4.10. mRNA-Seq Experiment
DNA contamination was detected by agarose gel electrophoresis. RNA purity and RNA integrity were accurately detected by Nanophotometer spectrophotometer and Agilent 2100 bioanalyzer. Use statistical methods to compare gene expression differences under normal, DSS, and GB1 group. Find specific genes related to conditions, and then further analyzed the biology significance of these specific genes.
4.11. Molecular Docking
The structure of the GB1 was downloaded from the Pubchem database and minimized through the molecular mechanics program to obtain the most stable structure. The three-dimensional crystal structure of NLRP3 protein was downloaded from the RCSB PDB database. The protein structure was modified by SYBYL software (
https://sybyl.com/, accessed on 19 March 2025), such as hydrogenation, side chain repair, charge addition, extraction of embedded ligands, etc. And the protein’s docking active site was determined according to the location of its ligand. The total-Score and C-Score values are mutually referenced to evaluate the effect of molecular docking, and the optimal protein was selected and stored for preparation of the next molecular docking. Use the Surflex-Dock program of SYBYLX2.2.2 software to flexibly dock the optimal proteins in GB1 and NLRP3. The result and analysis of the connection are realized in Discovery Studio Visualizer.

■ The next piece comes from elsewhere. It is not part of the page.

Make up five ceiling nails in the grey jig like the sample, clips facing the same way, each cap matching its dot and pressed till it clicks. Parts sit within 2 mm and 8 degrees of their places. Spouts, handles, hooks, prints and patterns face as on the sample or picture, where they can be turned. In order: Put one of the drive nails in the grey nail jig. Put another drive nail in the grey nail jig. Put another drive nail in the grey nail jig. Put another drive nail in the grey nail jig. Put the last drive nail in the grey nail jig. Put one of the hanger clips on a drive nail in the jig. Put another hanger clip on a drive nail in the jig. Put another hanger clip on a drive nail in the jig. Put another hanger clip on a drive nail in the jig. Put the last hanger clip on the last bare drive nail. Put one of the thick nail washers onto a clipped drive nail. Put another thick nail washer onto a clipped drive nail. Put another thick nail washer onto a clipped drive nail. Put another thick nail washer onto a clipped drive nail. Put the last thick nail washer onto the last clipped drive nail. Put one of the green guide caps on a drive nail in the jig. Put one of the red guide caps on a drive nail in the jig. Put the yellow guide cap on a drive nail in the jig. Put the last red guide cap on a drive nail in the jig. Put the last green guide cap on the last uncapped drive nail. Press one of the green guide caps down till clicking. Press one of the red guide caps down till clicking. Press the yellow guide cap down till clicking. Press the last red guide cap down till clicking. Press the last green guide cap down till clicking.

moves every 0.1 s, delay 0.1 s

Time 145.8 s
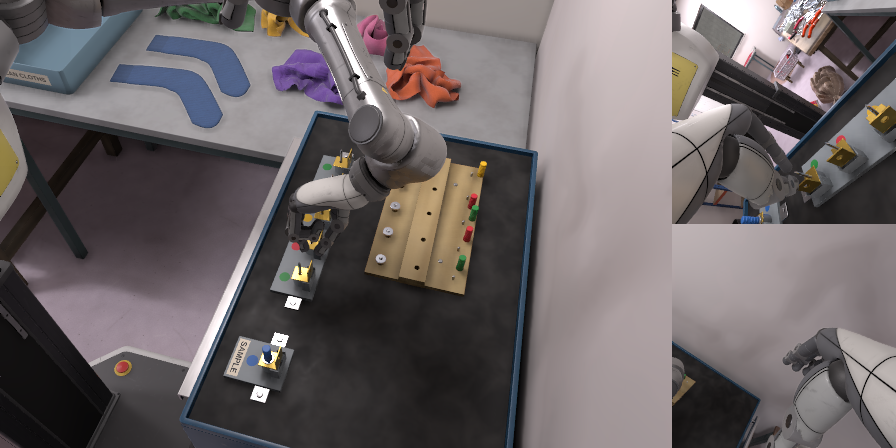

4.12. Statistical Processing
The data was analyzed using SPSS20.0 statistical analysis software. The measurement data that conformed to the normal distribution were expressed as mean ± standard deviation (). One-way analysis of variance (One-way ANOVA) was used for comparison between groups. LSD method was used to compare the homogeneity of variance between two groups. Dunnett’s test was used between groups with uneven variance. p < 0.05 indicates that the difference is statistically significant. Graphpad Prism 9.0 software was used to deal with the output.